“How does it feel to have your home raided at 6 o’clock in the morning?” So said Roger Stone on X today as images of FBI investigators descended on the quaint Bethesda domicile of John Bolton, Donald Trump’s former national security advisor. Stone later captioned a side-by-side image of Bolton, who has since become a bitter critic of the President, and himself: “The man on the left had his home rated [sic] at 6 am because he did something wrong. The man on the right had his home raided at 6 am because he didn’t. Karma is bitch.”

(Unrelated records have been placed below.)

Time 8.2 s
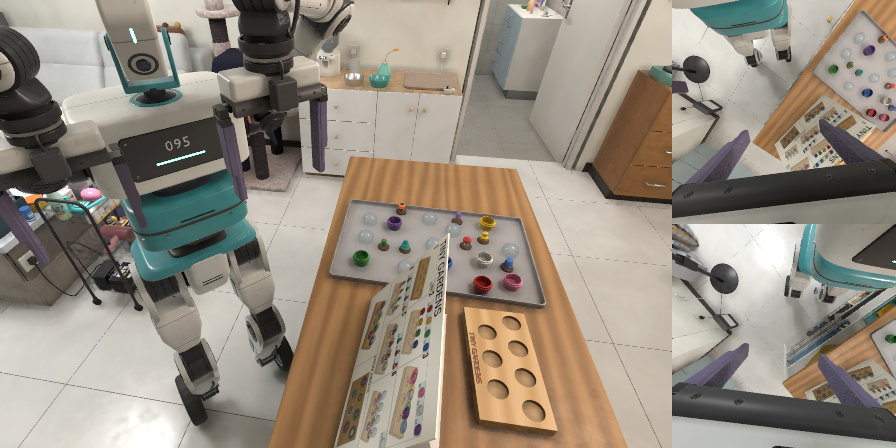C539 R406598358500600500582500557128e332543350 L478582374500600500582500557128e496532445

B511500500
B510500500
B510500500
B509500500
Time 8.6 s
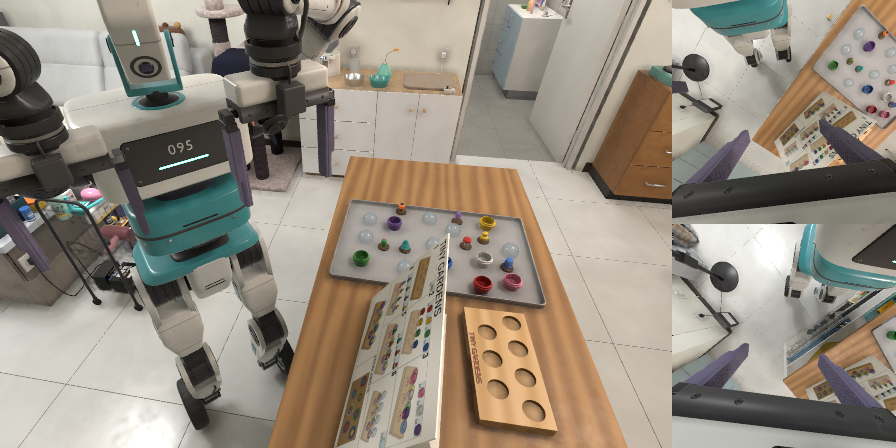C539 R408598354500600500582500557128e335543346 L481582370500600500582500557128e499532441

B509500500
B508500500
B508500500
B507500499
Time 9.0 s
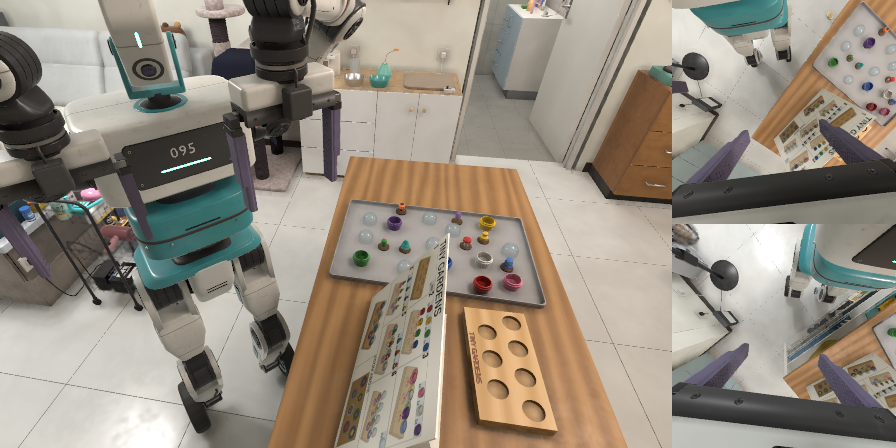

Is the Bolton raid karma, revenge, justice, or a strange brew of all three? In the coming days, we will find out. But here’s what we know: Bolton has not been charged with a crime and is not under arrest. A New York Post report described the raid as part of “a high-profile national security probe involving classified documents,” extending well beyond John Bolton’s 2020 tell-all about his time in the Trump White House. After his dismissal, Bolton broke with the President, prompting the Justice Department to open a criminal investigation into whether he had disclosed classified information in the book.
Trump never made good on his 2016 promise to jail Hillary Clinton. He did not weaponise the DOJ to prosecute her or use his investigative powers to pursue her. In the meantime, people in Trump’s own intelligence community continued to abuse their powers in an effort to topple him. He was the target of intense lawfare, some of which was clearly and intentionally working with thin gruel to prevent a second Trump administration. That pattern of double standards brings us to 2025.
“NO ONE is above the law”, FBI Director Kash Patel posted on X shortly before this week’s raid began. In addition to Bolton, former Bureau director James Comey is under investigation by Trump’s DOJ along with former CIA director John Brennan. Asked by UnHerd at the White House last month whether former president Barack Obama’s actions were being referred to the DOJ for a criminal investigation, Director of National Intelligence Tulsi Gabbard replied affirmatively.
It’s no surprise Stone invoked the 2019 raid on his own home, during which CNN cameras were suspiciously rolling. He was convicted on felony charges related to obstruction of Robert Mueller’s Russian collusion probe, and pardoned by the President before beginning a 40-month sentence. At the time, Trump and others decried “process-based charges” brought only against allies of the White House and not its enemies — including some of the very people now being investigated by Trump’s DOJ.
Allegations that Bolton mishandled classified information inevitably recall similar claims against Trump — which, in turn, evoke the controversy over Joe Biden’s handling of documents, and before that, Hillary Clinton’s private server. None of these cases are identical, but together they chart America’s drift toward banana republicanism, where the pursuit of political opponents is endlessly justified as the only cure for past pursuits. In such a cycle, tit-for-tat justice becomes both the cause and the excuse. The only way out, it seems, is through.
Should sensitive information have been stacked in the bathroom at Mar-A-Lago or stored on a homebrew server? Probably not. If the latter case is not prosecuted, should the former? Should either be prosecuted at all? These are deeply fraught questions which supply no easy answers, except that nobody has the moral high ground at this point. Bolton’s defenders don’t, and nor do Trump’s.